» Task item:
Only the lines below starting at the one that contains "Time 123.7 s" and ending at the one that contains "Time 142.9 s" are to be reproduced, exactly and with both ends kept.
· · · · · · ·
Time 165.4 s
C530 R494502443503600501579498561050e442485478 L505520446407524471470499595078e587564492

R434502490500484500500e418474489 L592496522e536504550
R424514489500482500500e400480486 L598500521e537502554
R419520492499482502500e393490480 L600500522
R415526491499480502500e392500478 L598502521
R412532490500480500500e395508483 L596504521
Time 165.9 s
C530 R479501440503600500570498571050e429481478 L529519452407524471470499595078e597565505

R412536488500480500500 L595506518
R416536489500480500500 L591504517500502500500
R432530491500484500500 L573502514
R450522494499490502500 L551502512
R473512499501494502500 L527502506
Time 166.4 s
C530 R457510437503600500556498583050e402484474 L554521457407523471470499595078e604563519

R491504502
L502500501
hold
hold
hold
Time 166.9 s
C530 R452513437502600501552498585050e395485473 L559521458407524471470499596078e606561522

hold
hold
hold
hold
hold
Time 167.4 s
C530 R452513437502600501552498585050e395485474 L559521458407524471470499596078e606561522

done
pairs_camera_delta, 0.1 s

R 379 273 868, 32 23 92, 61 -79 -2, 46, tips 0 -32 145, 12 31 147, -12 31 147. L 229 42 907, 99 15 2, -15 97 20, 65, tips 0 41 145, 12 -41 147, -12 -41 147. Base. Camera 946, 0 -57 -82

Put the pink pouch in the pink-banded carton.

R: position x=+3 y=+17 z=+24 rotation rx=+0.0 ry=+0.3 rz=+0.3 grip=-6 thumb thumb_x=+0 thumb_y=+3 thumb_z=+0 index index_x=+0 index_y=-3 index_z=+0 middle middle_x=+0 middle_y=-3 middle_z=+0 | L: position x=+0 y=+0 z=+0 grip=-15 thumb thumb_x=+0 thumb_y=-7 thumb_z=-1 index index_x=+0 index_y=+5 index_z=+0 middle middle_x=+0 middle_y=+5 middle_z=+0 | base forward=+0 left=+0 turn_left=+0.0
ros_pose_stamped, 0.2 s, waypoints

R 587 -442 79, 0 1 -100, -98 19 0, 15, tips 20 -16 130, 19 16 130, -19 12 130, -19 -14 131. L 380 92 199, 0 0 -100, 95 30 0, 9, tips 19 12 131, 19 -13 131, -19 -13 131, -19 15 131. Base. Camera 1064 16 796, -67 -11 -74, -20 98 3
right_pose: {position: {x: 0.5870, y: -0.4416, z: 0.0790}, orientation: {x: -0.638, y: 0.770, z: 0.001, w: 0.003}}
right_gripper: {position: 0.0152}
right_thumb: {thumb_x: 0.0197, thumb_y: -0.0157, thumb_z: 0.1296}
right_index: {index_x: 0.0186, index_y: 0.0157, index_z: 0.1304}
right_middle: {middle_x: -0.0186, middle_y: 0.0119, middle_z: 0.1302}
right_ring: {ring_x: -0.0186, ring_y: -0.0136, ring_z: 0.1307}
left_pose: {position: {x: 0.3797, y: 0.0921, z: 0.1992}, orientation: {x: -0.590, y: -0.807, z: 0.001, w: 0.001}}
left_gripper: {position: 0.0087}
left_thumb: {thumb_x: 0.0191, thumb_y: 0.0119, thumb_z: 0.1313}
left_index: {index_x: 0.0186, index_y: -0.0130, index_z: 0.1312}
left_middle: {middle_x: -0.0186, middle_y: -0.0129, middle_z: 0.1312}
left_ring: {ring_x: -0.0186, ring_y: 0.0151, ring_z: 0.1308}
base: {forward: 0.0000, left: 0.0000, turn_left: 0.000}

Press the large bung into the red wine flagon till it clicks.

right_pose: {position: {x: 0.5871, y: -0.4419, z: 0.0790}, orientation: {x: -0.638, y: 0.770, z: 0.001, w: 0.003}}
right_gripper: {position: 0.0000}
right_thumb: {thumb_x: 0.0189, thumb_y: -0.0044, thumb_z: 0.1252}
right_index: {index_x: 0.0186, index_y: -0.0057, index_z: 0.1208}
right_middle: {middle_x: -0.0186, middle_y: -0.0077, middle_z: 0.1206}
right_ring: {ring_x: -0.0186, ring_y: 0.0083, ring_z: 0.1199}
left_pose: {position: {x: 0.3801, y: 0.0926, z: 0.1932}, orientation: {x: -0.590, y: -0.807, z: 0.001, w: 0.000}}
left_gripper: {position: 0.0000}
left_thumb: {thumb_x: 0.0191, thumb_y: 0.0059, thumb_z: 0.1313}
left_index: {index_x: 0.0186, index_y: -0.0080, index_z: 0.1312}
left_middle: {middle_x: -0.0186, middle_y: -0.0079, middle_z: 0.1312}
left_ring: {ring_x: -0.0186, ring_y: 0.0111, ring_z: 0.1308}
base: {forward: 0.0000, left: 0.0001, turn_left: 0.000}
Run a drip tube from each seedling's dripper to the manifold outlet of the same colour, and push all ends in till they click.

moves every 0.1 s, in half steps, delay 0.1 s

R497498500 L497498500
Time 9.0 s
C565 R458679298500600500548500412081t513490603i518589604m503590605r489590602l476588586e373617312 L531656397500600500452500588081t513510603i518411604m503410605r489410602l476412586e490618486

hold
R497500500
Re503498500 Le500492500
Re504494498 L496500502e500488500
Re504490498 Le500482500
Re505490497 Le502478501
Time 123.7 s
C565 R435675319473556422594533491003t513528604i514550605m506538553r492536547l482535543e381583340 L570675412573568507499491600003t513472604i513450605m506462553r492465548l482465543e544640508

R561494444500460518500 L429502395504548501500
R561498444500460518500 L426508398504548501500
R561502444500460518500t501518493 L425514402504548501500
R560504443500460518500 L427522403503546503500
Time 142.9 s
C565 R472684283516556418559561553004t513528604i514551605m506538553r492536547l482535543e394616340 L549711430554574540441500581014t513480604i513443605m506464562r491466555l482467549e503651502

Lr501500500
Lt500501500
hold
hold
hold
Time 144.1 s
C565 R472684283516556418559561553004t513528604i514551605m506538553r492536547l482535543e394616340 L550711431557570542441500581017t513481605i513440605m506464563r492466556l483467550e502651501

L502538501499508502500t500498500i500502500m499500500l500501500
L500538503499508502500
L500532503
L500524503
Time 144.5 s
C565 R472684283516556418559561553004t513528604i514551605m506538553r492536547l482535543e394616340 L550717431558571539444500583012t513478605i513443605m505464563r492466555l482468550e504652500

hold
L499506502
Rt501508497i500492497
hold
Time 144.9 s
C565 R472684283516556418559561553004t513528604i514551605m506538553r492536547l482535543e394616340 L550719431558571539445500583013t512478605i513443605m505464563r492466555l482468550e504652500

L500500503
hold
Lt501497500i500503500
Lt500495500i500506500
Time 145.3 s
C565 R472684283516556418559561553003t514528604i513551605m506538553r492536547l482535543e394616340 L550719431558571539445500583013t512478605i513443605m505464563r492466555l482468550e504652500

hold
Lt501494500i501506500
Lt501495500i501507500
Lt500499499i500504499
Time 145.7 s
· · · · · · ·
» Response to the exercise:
Time 123.7 s
C565 R435675319473556422594533491003t513528604i514550605m506538553r492536547l482535543e381583340 L570675412573568507499491600003t513472604i513450605m506462553r492465548l482465543e544640508

R561494444500460518500 L429502395504548501500
R561498444500460518500 L426508398504548501500
R561502444500460518500t501518493 L425514402504548501500
R560504443500460518500 L427522403503546503500
Time 142.9 s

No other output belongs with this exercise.